Mortgage rates hit a more than two-decade high last week, exacerbating creeping financial troubles for many would-be buyers.
Officials at Freddie Mac reported Thursday that the 30-year fixed-rate mortgage averaged 7.31%, jumping from 7.19%. A year ago at this time, the 30-year FRM averaged 6.70%.
The 15-year fixed-rate rose to 6.72% from 6.54%. A year ago, it averaged 5.96%
“The 30-year fixed-rate mortgage has hit the highest level since the year 2000,” Sam Khater, Freddie Mac’s Chief Economist, said.
“However, unlike the turn of the millennium, house prices today are rising alongside mortgage rates, primarily due to low inventory. These headwinds are causing both buyers and sellers to hold out for better circumstances.”

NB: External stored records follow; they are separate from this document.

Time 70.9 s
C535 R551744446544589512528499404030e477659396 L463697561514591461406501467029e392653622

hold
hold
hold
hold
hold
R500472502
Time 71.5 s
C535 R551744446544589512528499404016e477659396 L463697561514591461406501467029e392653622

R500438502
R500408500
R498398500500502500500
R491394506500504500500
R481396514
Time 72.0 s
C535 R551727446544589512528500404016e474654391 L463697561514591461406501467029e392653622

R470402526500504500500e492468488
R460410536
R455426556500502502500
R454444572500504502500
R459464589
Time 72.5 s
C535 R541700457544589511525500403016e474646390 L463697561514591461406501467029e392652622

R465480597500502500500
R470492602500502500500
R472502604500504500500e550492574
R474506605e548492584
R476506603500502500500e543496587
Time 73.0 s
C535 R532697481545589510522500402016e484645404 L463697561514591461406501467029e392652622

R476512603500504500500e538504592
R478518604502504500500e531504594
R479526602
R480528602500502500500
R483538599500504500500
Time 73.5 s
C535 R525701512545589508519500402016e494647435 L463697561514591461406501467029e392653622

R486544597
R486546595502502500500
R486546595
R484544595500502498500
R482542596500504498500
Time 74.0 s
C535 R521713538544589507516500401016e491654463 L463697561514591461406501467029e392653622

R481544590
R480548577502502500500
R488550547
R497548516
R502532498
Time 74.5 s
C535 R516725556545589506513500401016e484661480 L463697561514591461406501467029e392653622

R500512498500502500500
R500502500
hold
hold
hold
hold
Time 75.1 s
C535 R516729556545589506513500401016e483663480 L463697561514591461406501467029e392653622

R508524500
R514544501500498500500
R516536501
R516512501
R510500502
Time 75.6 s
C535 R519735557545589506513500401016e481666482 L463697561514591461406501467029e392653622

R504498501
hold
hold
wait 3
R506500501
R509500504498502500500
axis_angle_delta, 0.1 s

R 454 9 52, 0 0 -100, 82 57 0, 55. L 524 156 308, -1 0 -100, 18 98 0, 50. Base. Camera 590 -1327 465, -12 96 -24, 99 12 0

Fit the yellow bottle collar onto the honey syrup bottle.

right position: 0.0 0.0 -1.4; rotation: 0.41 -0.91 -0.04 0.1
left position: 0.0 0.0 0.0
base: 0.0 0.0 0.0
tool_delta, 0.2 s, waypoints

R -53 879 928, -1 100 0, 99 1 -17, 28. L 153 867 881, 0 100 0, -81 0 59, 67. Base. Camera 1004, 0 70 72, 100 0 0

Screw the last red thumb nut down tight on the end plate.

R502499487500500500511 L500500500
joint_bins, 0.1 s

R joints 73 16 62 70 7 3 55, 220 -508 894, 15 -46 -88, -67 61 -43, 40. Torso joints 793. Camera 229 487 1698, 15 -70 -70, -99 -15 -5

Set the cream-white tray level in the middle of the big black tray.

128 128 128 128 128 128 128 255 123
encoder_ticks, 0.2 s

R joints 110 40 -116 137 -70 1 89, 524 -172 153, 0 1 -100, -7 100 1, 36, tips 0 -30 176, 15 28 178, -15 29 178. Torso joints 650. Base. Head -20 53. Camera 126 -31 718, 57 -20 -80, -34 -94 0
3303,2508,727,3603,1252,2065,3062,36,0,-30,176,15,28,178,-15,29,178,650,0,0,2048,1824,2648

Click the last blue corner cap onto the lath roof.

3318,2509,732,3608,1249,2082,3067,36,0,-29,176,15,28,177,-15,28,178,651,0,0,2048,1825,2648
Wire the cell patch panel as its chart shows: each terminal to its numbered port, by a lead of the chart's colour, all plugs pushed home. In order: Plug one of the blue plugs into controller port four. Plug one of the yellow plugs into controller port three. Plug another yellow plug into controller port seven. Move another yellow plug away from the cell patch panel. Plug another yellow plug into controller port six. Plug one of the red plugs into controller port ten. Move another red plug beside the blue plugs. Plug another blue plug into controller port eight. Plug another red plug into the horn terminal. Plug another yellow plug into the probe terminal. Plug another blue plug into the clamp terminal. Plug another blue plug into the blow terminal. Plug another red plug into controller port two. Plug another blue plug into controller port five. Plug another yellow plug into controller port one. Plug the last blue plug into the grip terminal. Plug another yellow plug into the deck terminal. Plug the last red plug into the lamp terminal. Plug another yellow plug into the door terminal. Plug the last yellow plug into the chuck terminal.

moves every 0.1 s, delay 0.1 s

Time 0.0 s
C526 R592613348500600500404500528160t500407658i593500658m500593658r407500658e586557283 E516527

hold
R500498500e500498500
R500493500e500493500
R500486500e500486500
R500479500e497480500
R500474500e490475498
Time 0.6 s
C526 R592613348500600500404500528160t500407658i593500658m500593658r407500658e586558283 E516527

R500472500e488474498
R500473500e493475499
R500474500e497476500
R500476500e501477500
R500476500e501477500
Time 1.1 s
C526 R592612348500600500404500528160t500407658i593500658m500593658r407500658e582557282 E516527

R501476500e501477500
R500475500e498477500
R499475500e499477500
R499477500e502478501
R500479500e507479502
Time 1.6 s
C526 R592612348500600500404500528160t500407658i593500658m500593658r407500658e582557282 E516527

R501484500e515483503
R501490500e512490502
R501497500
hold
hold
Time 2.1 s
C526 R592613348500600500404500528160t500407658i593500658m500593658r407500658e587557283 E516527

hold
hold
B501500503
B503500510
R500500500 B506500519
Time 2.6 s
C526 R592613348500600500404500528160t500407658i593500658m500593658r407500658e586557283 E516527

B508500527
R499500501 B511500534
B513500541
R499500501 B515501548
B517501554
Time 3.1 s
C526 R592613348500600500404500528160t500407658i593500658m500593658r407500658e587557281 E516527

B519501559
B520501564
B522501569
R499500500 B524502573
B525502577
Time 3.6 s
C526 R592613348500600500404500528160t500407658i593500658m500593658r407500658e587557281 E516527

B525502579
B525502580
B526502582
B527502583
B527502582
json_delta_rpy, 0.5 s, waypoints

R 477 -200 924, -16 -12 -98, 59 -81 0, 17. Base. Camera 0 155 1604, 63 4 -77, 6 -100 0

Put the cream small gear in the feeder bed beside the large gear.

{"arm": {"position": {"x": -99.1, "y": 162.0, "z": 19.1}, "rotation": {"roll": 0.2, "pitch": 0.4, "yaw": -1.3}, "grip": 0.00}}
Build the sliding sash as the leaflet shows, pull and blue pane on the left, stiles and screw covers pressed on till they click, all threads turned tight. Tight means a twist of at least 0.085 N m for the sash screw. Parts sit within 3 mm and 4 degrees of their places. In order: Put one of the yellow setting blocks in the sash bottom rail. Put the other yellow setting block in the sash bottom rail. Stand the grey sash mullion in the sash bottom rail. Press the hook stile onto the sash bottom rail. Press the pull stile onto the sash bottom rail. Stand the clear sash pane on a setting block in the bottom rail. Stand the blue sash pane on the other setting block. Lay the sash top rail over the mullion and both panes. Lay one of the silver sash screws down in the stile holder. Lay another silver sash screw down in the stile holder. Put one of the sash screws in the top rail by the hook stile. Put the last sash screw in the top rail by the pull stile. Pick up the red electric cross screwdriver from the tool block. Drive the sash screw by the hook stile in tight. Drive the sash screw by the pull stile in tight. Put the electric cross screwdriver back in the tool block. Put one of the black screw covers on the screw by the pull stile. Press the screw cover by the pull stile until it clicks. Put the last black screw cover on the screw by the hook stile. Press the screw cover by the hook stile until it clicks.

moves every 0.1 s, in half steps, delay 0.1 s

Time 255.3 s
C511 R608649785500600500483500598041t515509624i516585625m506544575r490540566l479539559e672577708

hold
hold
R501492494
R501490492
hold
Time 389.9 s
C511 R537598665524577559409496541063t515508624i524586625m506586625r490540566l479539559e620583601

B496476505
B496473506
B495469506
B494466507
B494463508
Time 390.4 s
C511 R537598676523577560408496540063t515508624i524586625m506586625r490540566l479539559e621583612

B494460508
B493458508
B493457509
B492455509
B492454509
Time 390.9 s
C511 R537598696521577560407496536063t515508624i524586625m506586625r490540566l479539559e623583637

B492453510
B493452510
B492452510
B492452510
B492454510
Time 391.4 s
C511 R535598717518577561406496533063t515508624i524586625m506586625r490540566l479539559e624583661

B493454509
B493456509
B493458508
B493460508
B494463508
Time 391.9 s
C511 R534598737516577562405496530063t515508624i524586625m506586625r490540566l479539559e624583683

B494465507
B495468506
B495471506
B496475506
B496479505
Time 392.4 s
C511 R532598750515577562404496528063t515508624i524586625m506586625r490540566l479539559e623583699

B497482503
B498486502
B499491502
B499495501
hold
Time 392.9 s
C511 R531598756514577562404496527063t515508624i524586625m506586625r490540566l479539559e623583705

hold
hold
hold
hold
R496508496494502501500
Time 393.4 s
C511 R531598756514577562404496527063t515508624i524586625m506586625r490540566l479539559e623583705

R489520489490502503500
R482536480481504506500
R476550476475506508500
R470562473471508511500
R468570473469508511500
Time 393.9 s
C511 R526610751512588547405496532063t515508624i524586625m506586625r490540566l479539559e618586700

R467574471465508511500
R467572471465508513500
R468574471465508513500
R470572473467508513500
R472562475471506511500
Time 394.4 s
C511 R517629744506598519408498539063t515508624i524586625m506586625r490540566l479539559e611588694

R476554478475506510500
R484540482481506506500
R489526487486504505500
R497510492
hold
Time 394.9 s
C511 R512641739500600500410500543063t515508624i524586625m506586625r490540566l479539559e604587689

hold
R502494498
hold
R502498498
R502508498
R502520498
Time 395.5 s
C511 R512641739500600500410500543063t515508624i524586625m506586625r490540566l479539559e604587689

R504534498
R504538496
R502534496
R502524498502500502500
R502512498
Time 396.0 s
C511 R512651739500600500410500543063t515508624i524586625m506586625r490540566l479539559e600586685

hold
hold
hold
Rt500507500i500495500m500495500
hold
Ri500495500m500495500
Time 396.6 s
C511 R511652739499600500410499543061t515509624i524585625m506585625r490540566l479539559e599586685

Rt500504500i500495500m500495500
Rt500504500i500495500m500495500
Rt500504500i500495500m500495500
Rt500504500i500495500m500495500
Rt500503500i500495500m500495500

Pending home sales tanked in August, reversing a two-month trend of increases, as high rates and soaring home prices push monthly payments to untenable levels for many Americans.
As fall rolls in, potential buyers face even more economic stress.
Interest rates aren’t likely to sink any time soon, as the Federal Reserve hints at another interest rate hike before year-end.
The return of student loan payments is expected to hit hard. Nearly half of borrowers are extremely or very stressed about resuming their payments, while 28% say they will have to take on new debt to manage their personal finances.
To make matters worse, a recent survey found that 60% of Americans report living paycheck-to-paycheck, regardless of their income level, and almost half say their finances fluctuate seasonally.
With the holiday season taking its toll, consumers cite the winter months as their most unstable by far, making home shopping or saving for a downpayment unsustainable.